In addition to the non-volatile state described above, PGRAPH also has plenty of “volatile” state. This state deals with the currently requested operation and may be destroyed by switching to a new subchannel or binding a new object [though not by full channel switches - the channels are supposed to be independent after all, and kernel driver is supposed to save/restore all state, including volatile state].

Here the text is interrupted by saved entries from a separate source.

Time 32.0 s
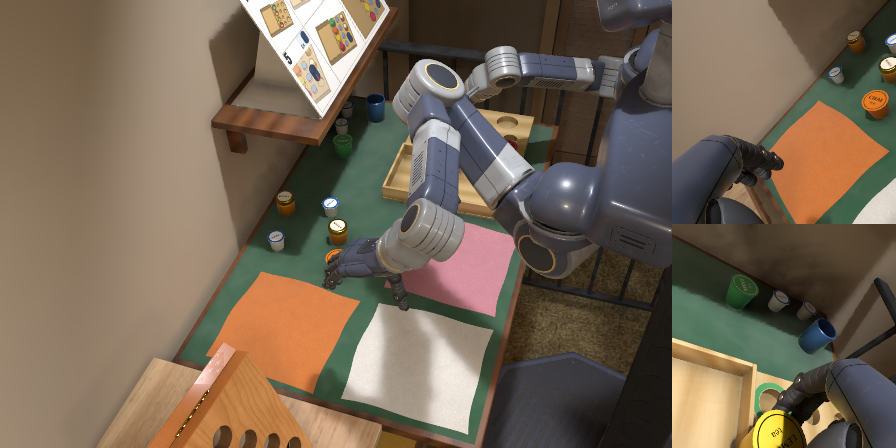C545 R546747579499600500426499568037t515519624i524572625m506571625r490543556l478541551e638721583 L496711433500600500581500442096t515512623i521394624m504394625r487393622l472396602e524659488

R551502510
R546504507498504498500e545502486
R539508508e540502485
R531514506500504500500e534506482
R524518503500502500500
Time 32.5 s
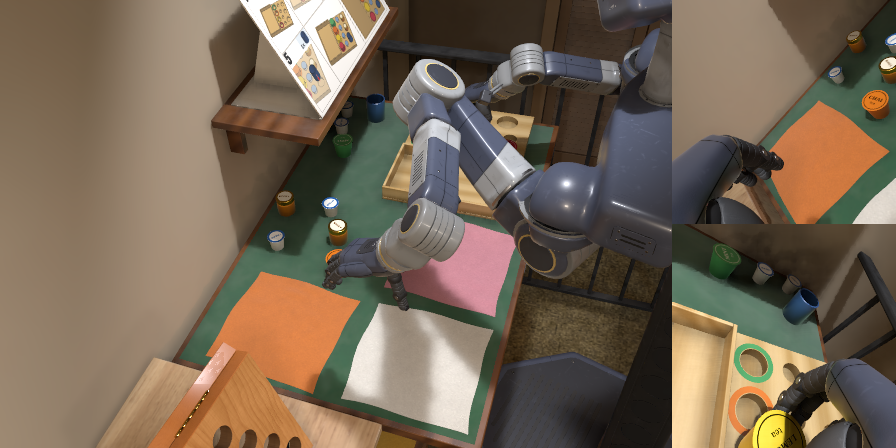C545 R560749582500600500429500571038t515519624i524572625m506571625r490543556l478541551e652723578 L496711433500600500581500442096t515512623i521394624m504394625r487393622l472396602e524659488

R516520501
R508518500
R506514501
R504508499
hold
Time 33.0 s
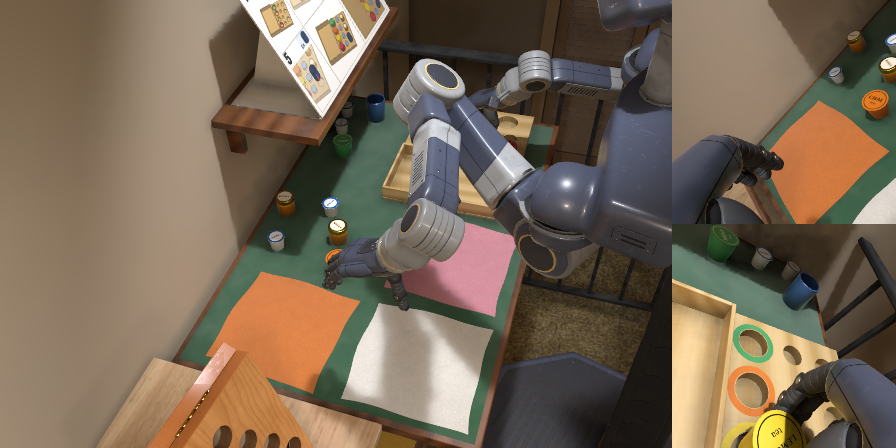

Volatile state is highly object-specific, but common stuff is listed here:

the “notifier write pending” flag and requested notification type

Todo

more stuff?

Notifiers ¶

The notifiers are 16-byte memory structures accessed via DMA objects, used for synchronization. Notifiers are written by PGRAPH when certain operations are completed. Software can poll on the memory structure, waiting for it to be written by PGRAPH. The notifier structure is:

base+0x0:: 64-bit timestamp - written by PGRAPH with current PTIMER time as of the notifier write. The timestamp is a concatenation of current values of TIME_LOW and TIME_HIGH registers When big-endian mode is in effect, this becomes a 64-bit big-endian number as expected.
base+0x8:: 32-bit word always set to 0 by PGRAPH. This field may be used by software to put a non-0 value for software-written error-caused notifications.
base+0xc:: 32-bit word always set to 0 by PGRAPH. This is used for synchronization - the software is supposed to set this field to a non-0 value before submitting the notifier write request, then wait for it to become 0. Since the notifier fields are written in order, it is guaranteed that the whole notifier structure has been written by the time this field is set to 0.

Todo

verify big endian on non-G80

There are two types of notifiers: ordinary notifiers [NV1-] and M2MF notifiers [NV3-]. Normal notifiers are written when explicitely requested by the NOTIFY method, M2MF notifiers are written on M2MF transfer completion. M2MF notifiers cannot be turned off, thus it’s required to at least set up a notifier DMA object if M2MF is used, even if the software doesn’t wish to use notifiers for synchronization.

Todo

figure out NV20 mysterious warning notifiers

Todo

describe GF100+ notifiers

The notifiers are always written to the currently bound notifier DMA object. The M2MF notifiers share the DMA object with ordinary notifiers. The layout of the DMA object used for notifiers is fixed:

0x00: ordinary notifier #0
0x10: M2MF notifier [NV3-]
0x20: ordinary notifier #2 [NV3:NV4 only]
0x30: ordinary notifier #3 [NV3:NV4 only]
0x40: ordinary notifier #4 [NV3:NV4 only]
0x50: ordinary notifier #5 [NV3:NV4 only]
0x60: ordinary notifier #6 [NV3:NV4 only]
0x70: ordinary notifier #7 [NV3:NV4 only]
0x80: ordinary notifier #8 [NV3:NV4 only]
0x90: ordinary notifier #9 [NV3:NV4 only]
0xa0: ordinary notifier #10 [NV3:NV4 only]
0xb0: ordinary notifier #11 [NV3:NV4 only]
0xc0: ordinary notifier #12 [NV3:NV4 only]
0xd0: ordinary notifier #13 [NV3:NV4 only]
0xe0: ordinary notifier #14 [NV3:NV4 only]
0xf0: ordinary notifier #15 [NV3:NV4 only]

Todo

0x20 - NV20 warning notifier?

Note that the notifiers always have to reside at the very beginning of the DMA object. On NV1 and NV4+, this effectively means that only 1 notifier of each type can be used per DMA object, requiring mulitple DMA objects if more than one notifier per type is to be used, and likely requiring a dedicated DMA object for the notifiers. On NV3:NV4, up to 15 ordinary notifiers may be used in a single DMA object, though that DMA object likely still needs to be dedicated for notifiers, and only one of the notifiers supports interrupt generation.

NOTIFY method ¶

Ordinary notifiers are requested via the NOTIFY method. Note that the NOTIFY method schedules a notifier write on completion of the method following the NOTIFY - NOTIFY merely sets “a notifier write is pending” state.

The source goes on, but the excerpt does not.